O Setor Aeroportuário foi loteado antes mesmo de ser regularizado, ali era para ser uma área para aeroporto, então se ele começa a ser uma área agora habitacional o próprio município tem que regularizar essa nova ocupação. É uma área muito grande, que já possui moradores de forma não regularizada e uma fauna e flora muito ricas. Nós estamos no centro do país, não é possível dizer como estará Palmas daqui 20 ou 30 anos, podemos evoluir a ponto de precisarmos de área aeroportuária.  O coletivo entende que não houve debate com a população, com a universidade. É uma decisão sendo tomada pelo grupo político atual, mas que vai impactar o resto da história da cidade.

Qual legado vocês querem deixar na cidade de Palmas? 

Nós já estamos deixando um legado de ocupação e visibilidade. Em 35 anos nós somos os primeiros assumidamente LGBTs a sentarem naquela cadeira e se posicionarem em favor dessa comunidade. As pessoas um dia vão estudar sobre nós. Mas além desse legado de marco, queremos respeito com a nossa existência para que os que vierem depois de nós não sejam tratados como a gente está sendo tratado. Para que os jovens LGBTs da nossa comunidade possam sonhar em ocupar esses espaços, sabendo que se nós conseguimos eles também conseguem.
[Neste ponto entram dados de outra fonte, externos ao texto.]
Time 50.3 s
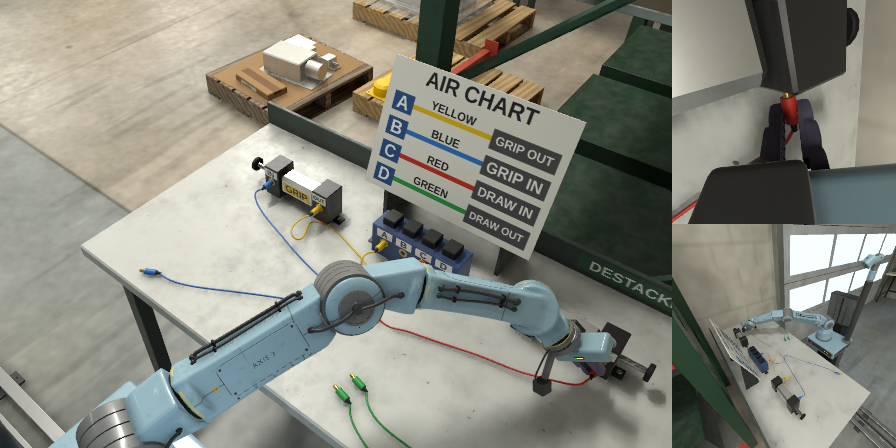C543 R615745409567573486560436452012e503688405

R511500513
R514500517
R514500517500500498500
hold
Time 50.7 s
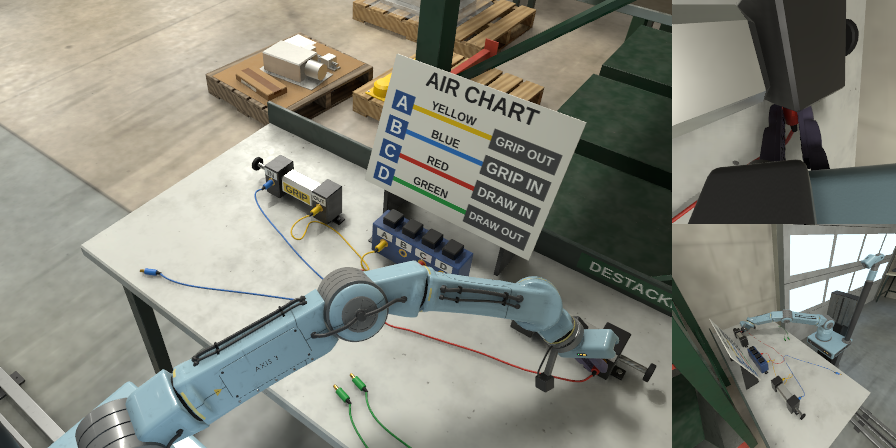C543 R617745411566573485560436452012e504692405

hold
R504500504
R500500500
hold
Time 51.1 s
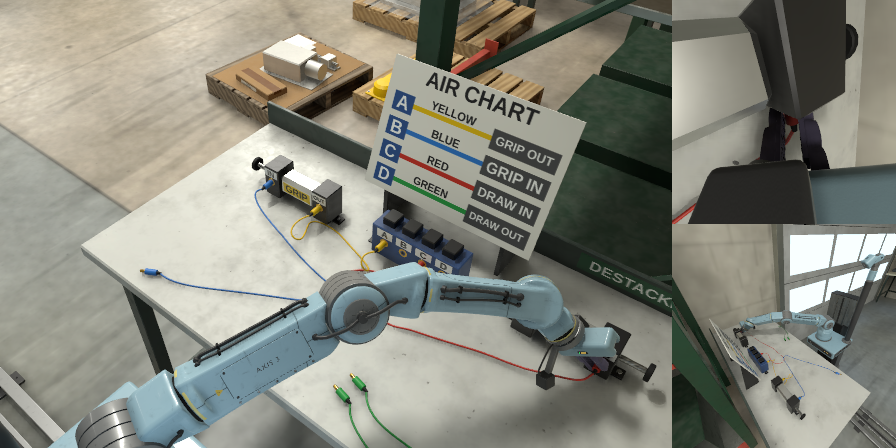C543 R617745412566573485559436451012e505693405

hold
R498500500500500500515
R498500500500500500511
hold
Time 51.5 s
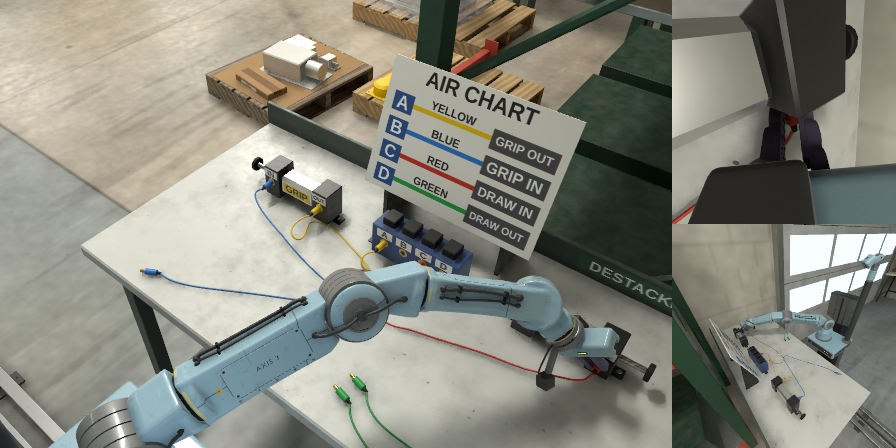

Quero muito que as próximas gerações possam olhar para a gente e pensar ‘alguém lutou, alguém acreditou, alguém conquistou pra gente o direito de fazer um tratamento hormonal pelo município, alguém conquistou pra gente o direito de ter o mesmo par de armas, disputar um concurso, lutar por uma casa própria, ter um transporte público de qualidade. Lutou para que eu não fosse desrespeitado quando eu fosse em uma UPA, alguém lutou para que meu corpo não seja ameaçado de morte'. Se no futuro alguém falar ‘O coletivo Somos melhorou a minha qualidade de vida e tirou um pouquinho dessa sombra do preconceito e da violência sobre mim’, isso pra mim já vale.